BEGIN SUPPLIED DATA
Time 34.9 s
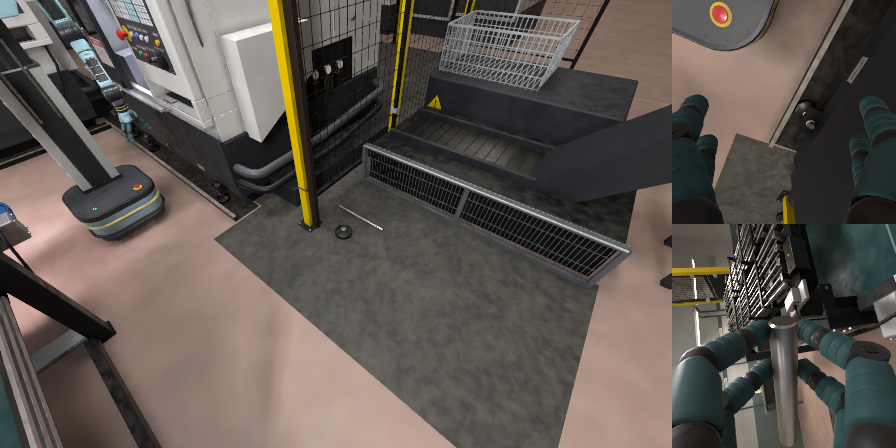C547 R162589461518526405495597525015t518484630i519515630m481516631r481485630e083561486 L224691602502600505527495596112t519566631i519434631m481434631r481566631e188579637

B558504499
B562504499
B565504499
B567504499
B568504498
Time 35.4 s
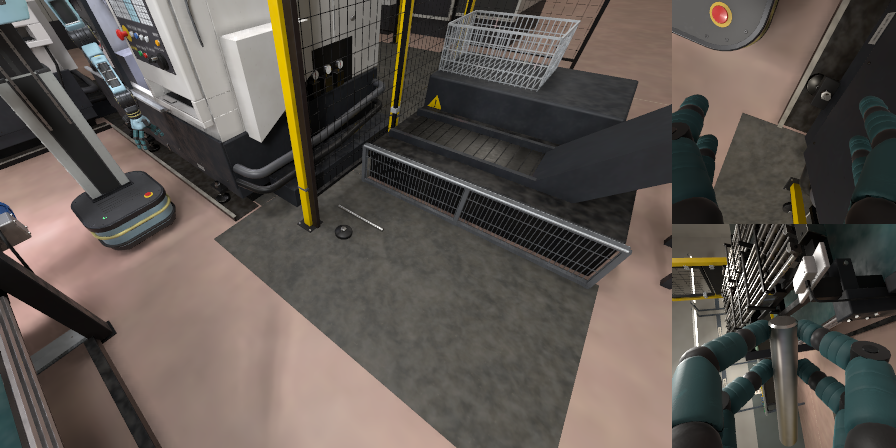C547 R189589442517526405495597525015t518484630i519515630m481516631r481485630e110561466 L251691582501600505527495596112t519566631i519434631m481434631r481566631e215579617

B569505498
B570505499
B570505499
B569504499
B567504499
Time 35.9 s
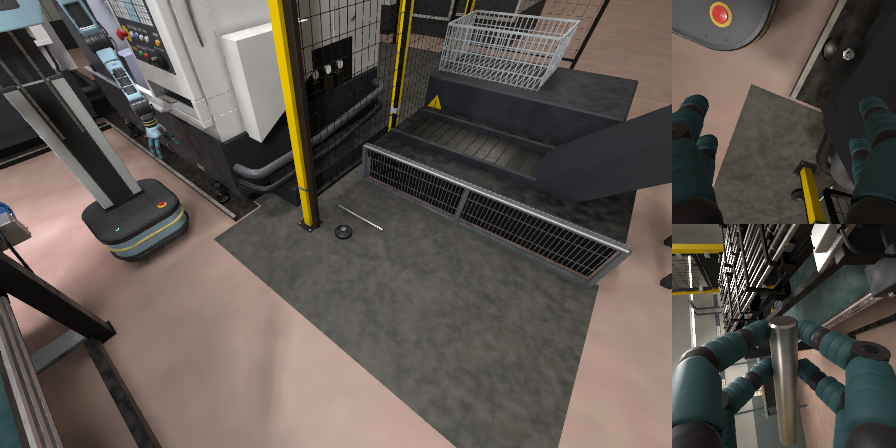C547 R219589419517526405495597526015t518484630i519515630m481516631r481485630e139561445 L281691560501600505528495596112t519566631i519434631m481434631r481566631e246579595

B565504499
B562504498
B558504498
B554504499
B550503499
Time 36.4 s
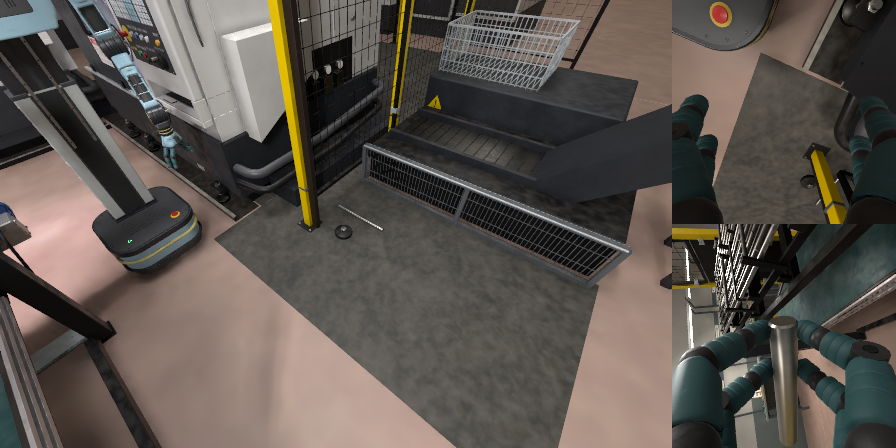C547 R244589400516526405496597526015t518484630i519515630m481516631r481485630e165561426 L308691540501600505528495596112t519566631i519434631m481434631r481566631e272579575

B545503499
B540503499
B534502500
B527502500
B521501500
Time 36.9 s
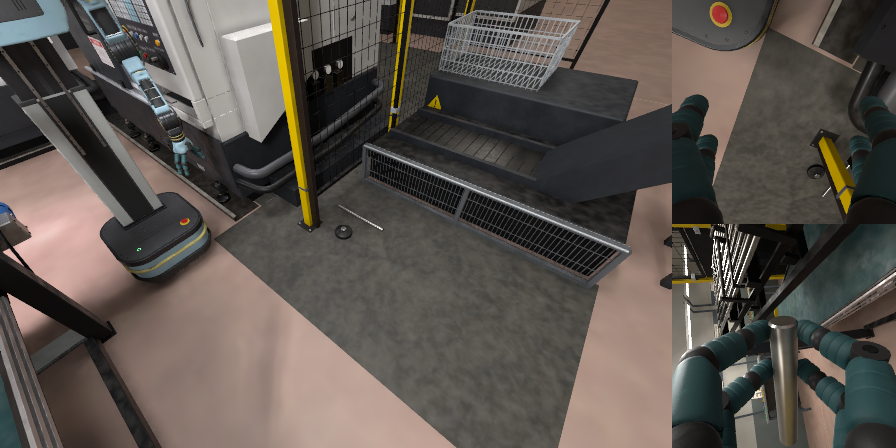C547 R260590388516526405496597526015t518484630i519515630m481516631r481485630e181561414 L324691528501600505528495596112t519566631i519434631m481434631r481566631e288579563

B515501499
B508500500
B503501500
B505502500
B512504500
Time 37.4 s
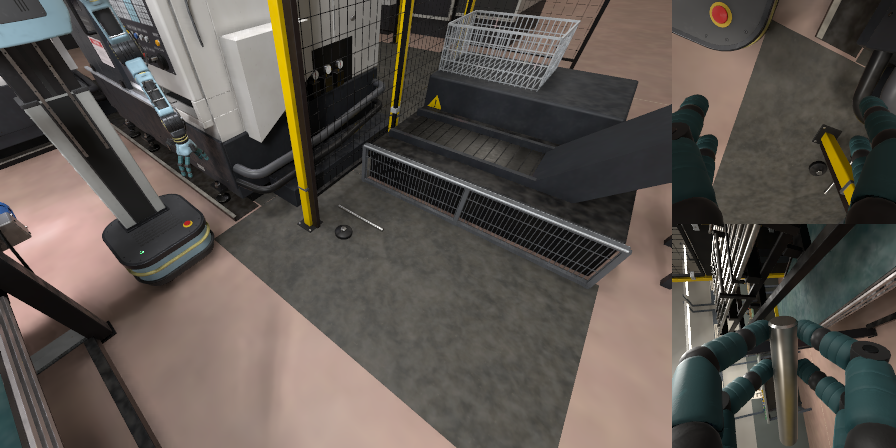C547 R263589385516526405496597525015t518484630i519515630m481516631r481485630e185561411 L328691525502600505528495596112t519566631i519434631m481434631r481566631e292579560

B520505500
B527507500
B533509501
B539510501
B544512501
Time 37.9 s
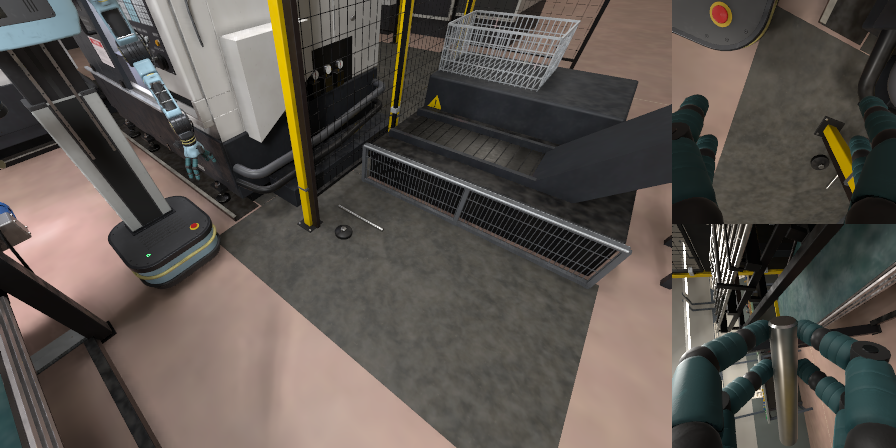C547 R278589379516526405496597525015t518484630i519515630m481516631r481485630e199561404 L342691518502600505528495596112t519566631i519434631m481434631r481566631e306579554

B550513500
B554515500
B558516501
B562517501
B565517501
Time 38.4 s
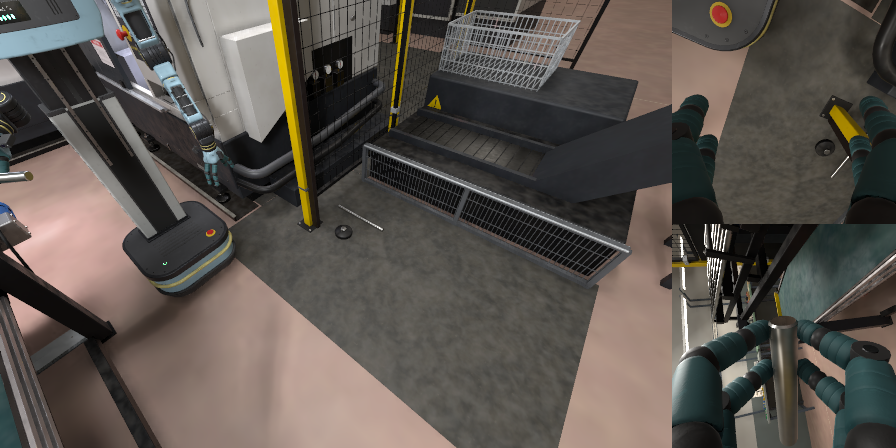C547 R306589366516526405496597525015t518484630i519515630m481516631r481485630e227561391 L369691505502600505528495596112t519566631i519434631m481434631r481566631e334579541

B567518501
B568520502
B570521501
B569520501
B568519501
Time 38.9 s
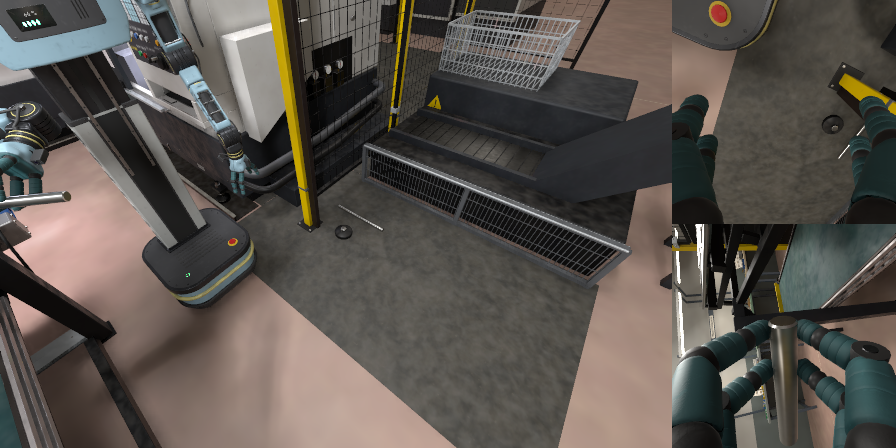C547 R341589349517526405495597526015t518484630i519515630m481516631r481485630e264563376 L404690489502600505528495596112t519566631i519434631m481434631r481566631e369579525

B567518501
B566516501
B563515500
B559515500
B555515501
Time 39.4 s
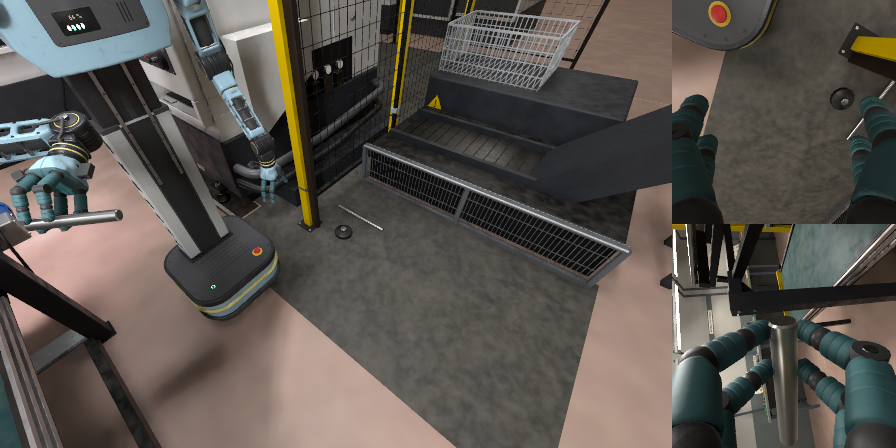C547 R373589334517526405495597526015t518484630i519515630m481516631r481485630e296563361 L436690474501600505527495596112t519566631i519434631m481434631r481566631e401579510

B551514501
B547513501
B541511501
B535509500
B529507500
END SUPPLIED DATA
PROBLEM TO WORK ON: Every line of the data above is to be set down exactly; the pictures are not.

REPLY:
Time 34.9 s
C547 R162589461518526405495597525015t518484630i519515630m481516631r481485630e083561486 L224691602502600505527495596112t519566631i519434631m481434631r481566631e188579637

B558504499
B562504499
B565504499
B567504499
B568504498
Time 35.4 s
C547 R189589442517526405495597525015t518484630i519515630m481516631r481485630e110561466 L251691582501600505527495596112t519566631i519434631m481434631r481566631e215579617

B569505498
B570505499
B570505499
B569504499
B567504499
Time 35.9 s
C547 R219589419517526405495597526015t518484630i519515630m481516631r481485630e139561445 L281691560501600505528495596112t519566631i519434631m481434631r481566631e246579595

B565504499
B562504498
B558504498
B554504499
B550503499
Time 36.4 s
C547 R244589400516526405496597526015t518484630i519515630m481516631r481485630e165561426 L308691540501600505528495596112t519566631i519434631m481434631r481566631e272579575

B545503499
B540503499
B534502500
B527502500
B521501500
Time 36.9 s
C547 R260590388516526405496597526015t518484630i519515630m481516631r481485630e181561414 L324691528501600505528495596112t519566631i519434631m481434631r481566631e288579563

B515501499
B508500500
B503501500
B505502500
B512504500
Time 37.4 s
C547 R263589385516526405496597525015t518484630i519515630m481516631r481485630e185561411 L328691525502600505528495596112t519566631i519434631m481434631r481566631e292579560

B520505500
B527507500
B533509501
B539510501
B544512501
Time 37.9 s
C547 R278589379516526405496597525015t518484630i519515630m481516631r481485630e199561404 L342691518502600505528495596112t519566631i519434631m481434631r481566631e306579554

B550513500
B554515500
B558516501
B562517501
B565517501
Time 38.4 s
C547 R306589366516526405496597525015t518484630i519515630m481516631r481485630e227561391 L369691505502600505528495596112t519566631i519434631m481434631r481566631e334579541

B567518501
B568520502
B570521501
B569520501
B568519501
Time 38.9 s
C547 R341589349517526405495597526015t518484630i519515630m481516631r481485630e264563376 L404690489502600505528495596112t519566631i519434631m481434631r481566631e369579525

B567518501
B566516501
B563515500
B559515500
B555515501
Time 39.4 s
C547 R373589334517526405495597526015t518484630i519515630m481516631r481485630e296563361 L436690474501600505527495596112t519566631i519434631m481434631r481566631e401579510

B551514501
B547513501
B541511501
B535509500
B529507500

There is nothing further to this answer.